Periset Temukan Petunjuk Autoantibody Lupus

Periset Temukan Petunjuk Autoantibody Lupus

Molekul pensinyalan yang disebut gamma interferon bisa memegang kunci untuk memahami bagaimana bentuk autoantibodi yang berbahaya pada pasien lupus. Temuan ini dapat menyebabkan pengobatan baru untuk penyakit autoimun kronis, kata periset di Penn State College of Medicine.

Lupus eritematosus sistemik (SLE) adalah bentuk lupus yang paling umum. Pada pasien dengan SLE, sistem kekebalan tubuh membentuk autoantibodi yang menyerang sel tubuh sendiri, menyebabkan radang dan kerusakan jaringan. Bagaimana bentuk antibodi nakal ini merupakan area penting yang menarik bagi para peneliti lupus.

Bila patogen seperti virus menyerang tubuh, sel kekebalan yang disebut limfosit B berkembang biak untuk melawan orang asing. Kelompok limfosit B ini menghasilkan antibodi yang dirancang khusus untuk melawan penyerang atau berubah menjadi sel yang mensekresi antibodi. Sel memori B yang akan membantu melindungi waktu berikutnya patogen yang sama ditemui.

Pada manusia dan tikus dengan lupus, kelompok limfosit B (sel B) muncul secara spontan tanpa adanya infeksi patogen. Alih-alih memproduksi antibodi untuk melawan infeksi, kelompok ini memompa autoantibodi khusus yang menyerang jaringan sehat. Serangan-serangan ini pada sel-sel tubuh sendiri merupakan ciri kelainan autoimun.

Autoantibody-mensekresi sel B dan sel memori B yang terus menghasilkan autoantibodi juga dibuat, mengatur tubuh untuk serangan yang sedang berlangsung, peradangan kronis dan kerusakan organ-over time.

Tapi faktor apa yang mendorong pengembangan sel B tersebut, yang disebut sel B autoreactive yang menghasilkan autoantibodi?

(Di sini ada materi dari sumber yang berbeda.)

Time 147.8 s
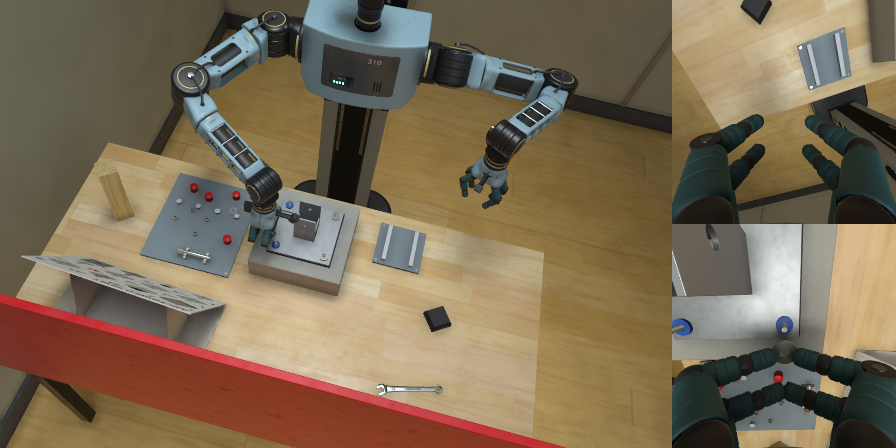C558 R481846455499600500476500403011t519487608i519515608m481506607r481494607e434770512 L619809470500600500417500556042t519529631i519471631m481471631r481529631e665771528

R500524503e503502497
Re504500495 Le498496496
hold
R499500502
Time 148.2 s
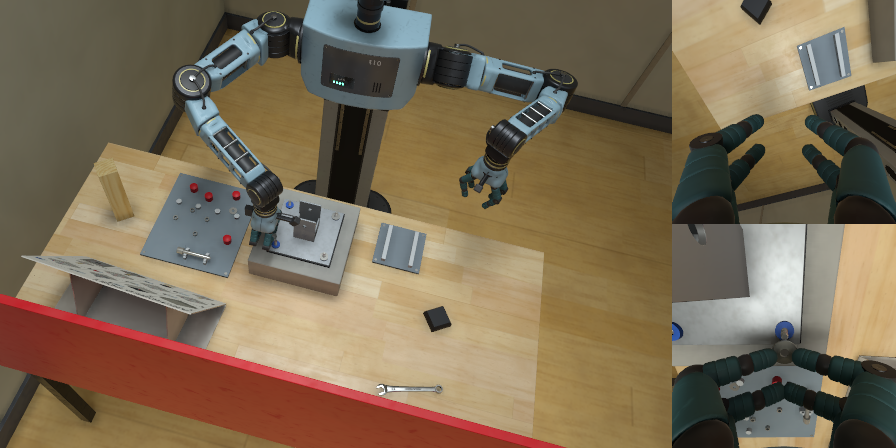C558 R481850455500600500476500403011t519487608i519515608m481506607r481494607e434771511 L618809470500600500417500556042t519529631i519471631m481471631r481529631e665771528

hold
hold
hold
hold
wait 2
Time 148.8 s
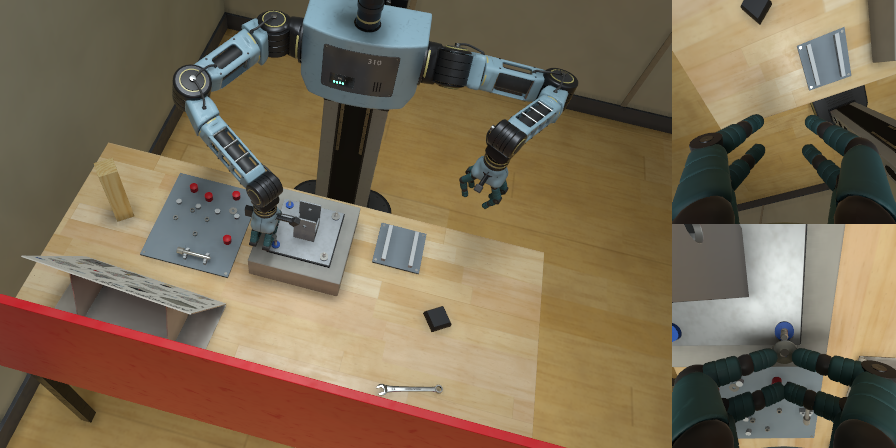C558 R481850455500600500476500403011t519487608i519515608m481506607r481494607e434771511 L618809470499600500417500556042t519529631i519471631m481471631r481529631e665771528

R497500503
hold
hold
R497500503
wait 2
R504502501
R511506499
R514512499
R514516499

Dalam pekerjaan yang dipimpin oleh Ziaur S.M. Rahman, asisten profesor mikrobiologi dan imunologi, sebuah tim di Penn State College of Medicine menemukan bahwa sitokin – protein pensinyalan sel – yang disebut gamma interferon dapat berperan. Penelitian ini dipublikasikan online pada 11 April di Journal of Experimental Medicine.

Gamma interferon merangsang sel kekebalan tubuh sebagai bagian dari respon imun normal terhadap infeksi. Penelitian sebelumnya menunjukkan bahwa orang dengan SLE cenderung memiliki kadar gamma interferon yang lebih tinggi. Tikus lupus yang kekurangan di dalamnya telah mengurangi produksi autoantibodi dan penyakit ginjal yang kurang parah, komplikasi lupus mayor.

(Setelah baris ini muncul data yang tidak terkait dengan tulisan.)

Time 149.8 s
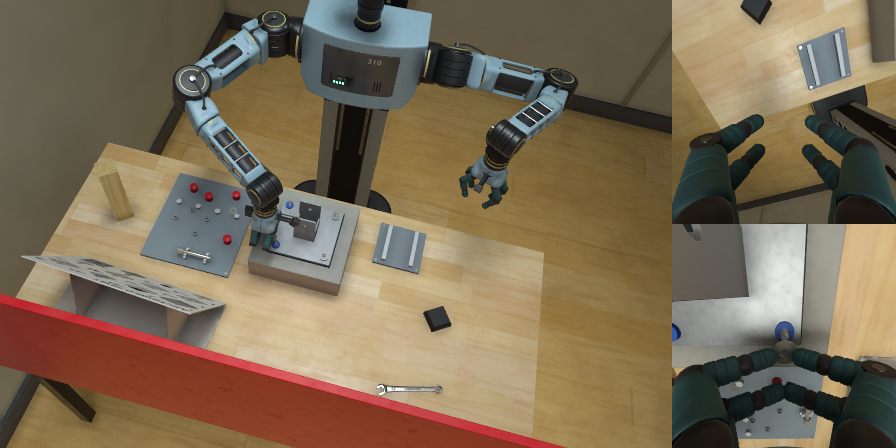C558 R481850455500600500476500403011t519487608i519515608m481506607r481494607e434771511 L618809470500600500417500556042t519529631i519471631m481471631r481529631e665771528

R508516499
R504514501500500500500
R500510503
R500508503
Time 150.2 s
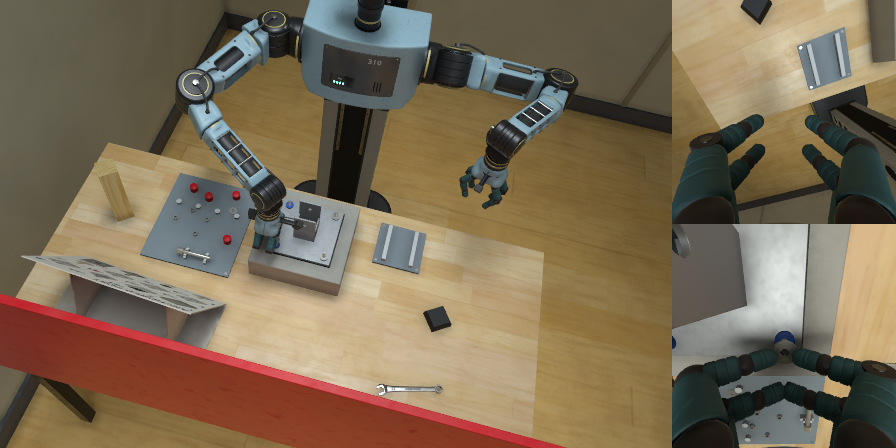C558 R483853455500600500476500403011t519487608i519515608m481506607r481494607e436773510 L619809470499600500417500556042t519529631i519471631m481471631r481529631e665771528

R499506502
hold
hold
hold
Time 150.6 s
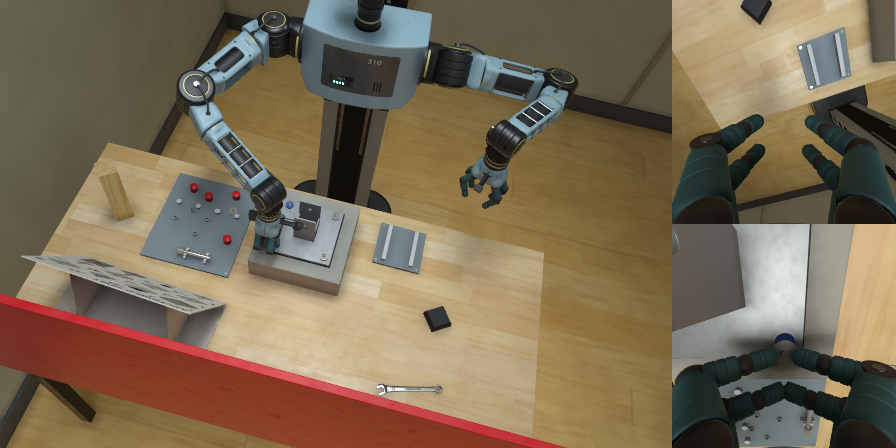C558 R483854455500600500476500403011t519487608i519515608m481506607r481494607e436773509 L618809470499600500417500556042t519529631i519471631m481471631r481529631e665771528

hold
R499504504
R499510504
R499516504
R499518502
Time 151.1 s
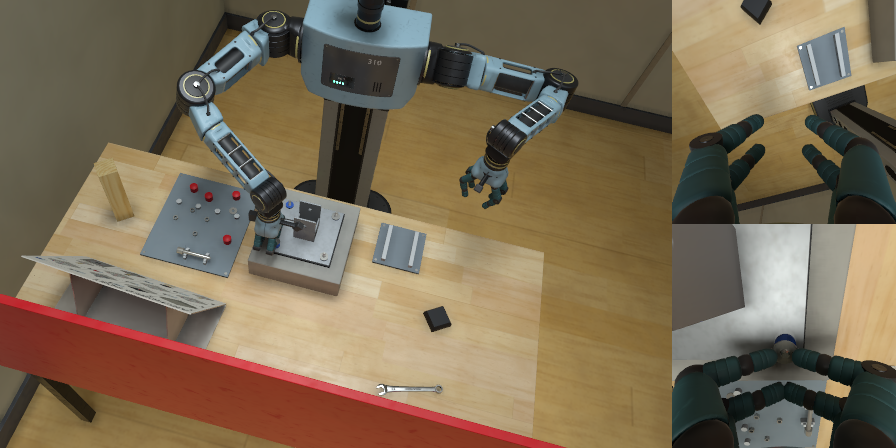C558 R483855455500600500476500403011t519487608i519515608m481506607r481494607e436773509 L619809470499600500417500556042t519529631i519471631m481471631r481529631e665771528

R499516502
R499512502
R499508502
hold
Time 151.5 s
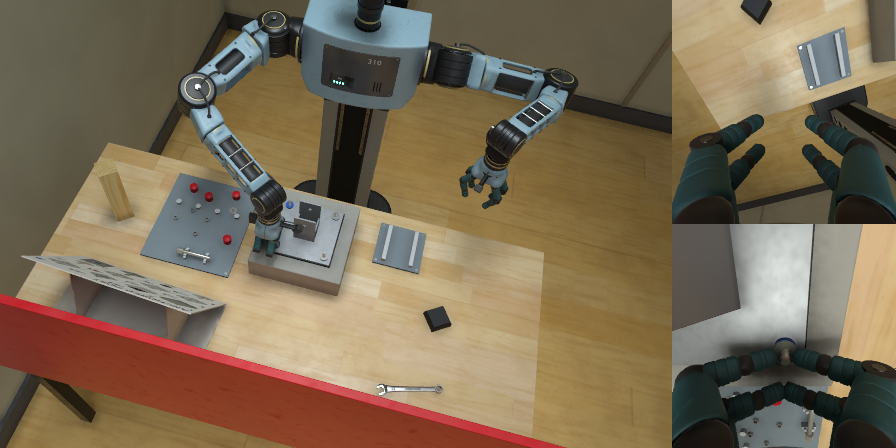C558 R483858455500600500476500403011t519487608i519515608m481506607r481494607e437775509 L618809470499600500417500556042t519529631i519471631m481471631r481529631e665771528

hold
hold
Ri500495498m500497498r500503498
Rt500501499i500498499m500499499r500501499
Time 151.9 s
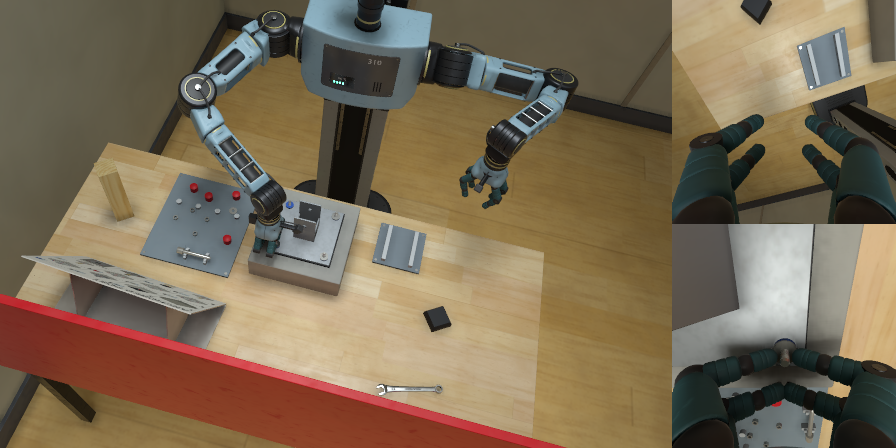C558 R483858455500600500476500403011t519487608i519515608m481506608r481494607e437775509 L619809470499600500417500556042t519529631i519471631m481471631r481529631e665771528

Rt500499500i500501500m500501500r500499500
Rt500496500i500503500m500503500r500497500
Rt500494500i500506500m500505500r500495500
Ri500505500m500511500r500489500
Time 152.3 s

Untuk mengetahui apakah gamma interferon berada di belakang pembentukan kelompok limfosit B yang menghasilkan autoantibodi. Peneliti melihat tikus lupus yang reseptor gamma interferon pada sel B telah dihapus.

Tikus ini tidak membentuk kelompok sel B yang merusak, sementara tikus lupus yang masih memiliki reseptor gamma interferon utuh. Tikus tanpa reseptor gamma interferon juga memiliki tingkat autoantibodi yang lebih rendah yang terlibat dalam lupus dibandingkan dengan tikus lupus dengan jumlah reseptor normal.

Hasil penelitian

“Ini menunjukkan bahwa interferon gamma signaling pada sel B sangat penting untuk pembentukan kelompok limfosit B yang dikembangkan secara spontan dan autoimunitas,” kata Rahman. “Jika Anda bisa menargetkan jalur sinyal gamma interferon ini di sel B, Anda berpotensi mengobati lupus.”

Para periset juga menemukan bahwa kelompok limfosit B normal dapat menghasilkan antibodi untuk melawan infeksi sebenarnya meskipun tidak ada sinyal interferon gamma.

Pilihan pengobatan saat ini untuk SLE terbatas pada penggunaan agen imunosupresif yang mengurangi fungsi kekebalan pada umumnya dan membuat pasien rentan terhadap infeksi. Intervensi yang menargetkan jalur gamma interferon bisa menjadi perbaikan untuk pasien lupus. Ini karena dapat menghilangkan kelompok sel B yang dikembangkan secara spontan yang menghasilkan autoantibodi dan mempertahankan respons sel B normal untuk melawan infeksi, Rahman mengatakan.